Psychologists say that small, positive interactions with neighbors or even strangers – what they call “weak ties” – can add up to greater happiness and even slow mental decline in older people.
Small interactions
Laura Ferguson, executive director of the Campaign to End Loneliness, explains that her British nonprofit encourages people to seek out small interactions every day.
“I think the beauty of the way that we connect as human beings is that we can find really deep joy in a moment of connection – to nod to someone, to smile at someone, exchange a moment with someone, whether they know them or not,” Ferguson says.
Perhaps surprisingly, it turns out that lots of approaches can help people feel less lonely. That includes interventions that don’t significantly increase social interaction, such as meditation or cognitive behavioral therapy, where feelings of loneliness are deeply internalized.
But researcher Clare Gardiner says some of the biggest effects seem to happen when people are working together with their hands.
“Those sort of activities where you’re producing something tend to be more successful than more passive activities. So men’s sheds are a really nice example of that, where people come together, and they will work together and produce something physical as part of that activity,” Gardiner says.
At Thelma’s Kitchen, that’s making food.
“It brings me a lot of joy to see other people enjoy the food that I made,” says Sarah Tepikian, who runs the front of the house and does food preparation. “Because the same people are coming every day, you’re thinking, ‘Oh, Rudy’s gonna love this, what I’m making right now.’ You think about that.”
A year after opening, Thelma’s Kitchen now averages about 120 customers a day.
It’s a busy place, but just a small corner of a city that’s changing quickly due to its growing population and urban revitalization.
Father Justin Matthews says he’s excited about the possibilities of rebuilding communities in Kansas City, but he also worries that issues like gentrification and economic inequity could leave a lot of people out.
“We’ve got an opportunity here to do something earth shattering, but also something that is healing at a deep level,” Matthews says. “The question is, are we going to take that opportunity? Are we going to choose to be neighbors? Not just through proximity, but with great intentionality, choose to take care of one another as neighbors should do?”

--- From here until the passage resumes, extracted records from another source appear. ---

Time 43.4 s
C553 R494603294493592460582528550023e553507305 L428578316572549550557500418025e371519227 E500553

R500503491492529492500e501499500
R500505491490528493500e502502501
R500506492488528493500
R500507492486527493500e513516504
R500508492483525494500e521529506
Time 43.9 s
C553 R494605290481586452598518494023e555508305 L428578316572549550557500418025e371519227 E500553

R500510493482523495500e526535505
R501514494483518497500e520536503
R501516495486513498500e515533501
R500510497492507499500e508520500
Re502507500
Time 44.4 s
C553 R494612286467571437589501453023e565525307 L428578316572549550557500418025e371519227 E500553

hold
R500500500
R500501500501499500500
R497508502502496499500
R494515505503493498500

In the town of Frome, community members made up their minds about just such questions six years ago, when they decided to work to build their community connections network.
Today in this small town many residents take part in several different clubs or classes every week, including the Men’s Shed. It’s where Tony Hopkins recently got help from other shed members to build a small boat named Glennis, in memory of his late partner and their adventures together.

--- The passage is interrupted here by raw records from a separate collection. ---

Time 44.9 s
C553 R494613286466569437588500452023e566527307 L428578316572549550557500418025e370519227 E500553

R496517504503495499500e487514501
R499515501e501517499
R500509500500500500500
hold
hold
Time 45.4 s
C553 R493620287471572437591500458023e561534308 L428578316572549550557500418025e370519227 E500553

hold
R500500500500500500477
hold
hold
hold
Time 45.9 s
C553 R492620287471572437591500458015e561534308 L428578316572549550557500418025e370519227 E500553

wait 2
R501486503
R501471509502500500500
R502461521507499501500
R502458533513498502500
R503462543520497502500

Sitting alongside John Young and other shed members, Tony Hopkins says the shed gave him a new start in Frome.
“More or less, I come on a Thursday, and I’ve got 30 friends,” Hopkins says. “And I mean friends. John’s turned out to be me best friend that I could wish for.”
Health experts are hoping that recreating similar community-building in other places could be transformational, not just among isolated neighbors and towns, but across entire countries.
Editor's note: This is the last part of “Loneliness Is Killing You,” a five-part series on the health effects of loneliness and social isolation. KCUR reporter Alex Smith traveled to the United Kingdom to see how that nation is addressing the problem and what lessons the United States can learn from it. This reporting was made possible in part by a fellowship sponsored by the Association of Health Care Journalists and supported by The Commonwealth Fund.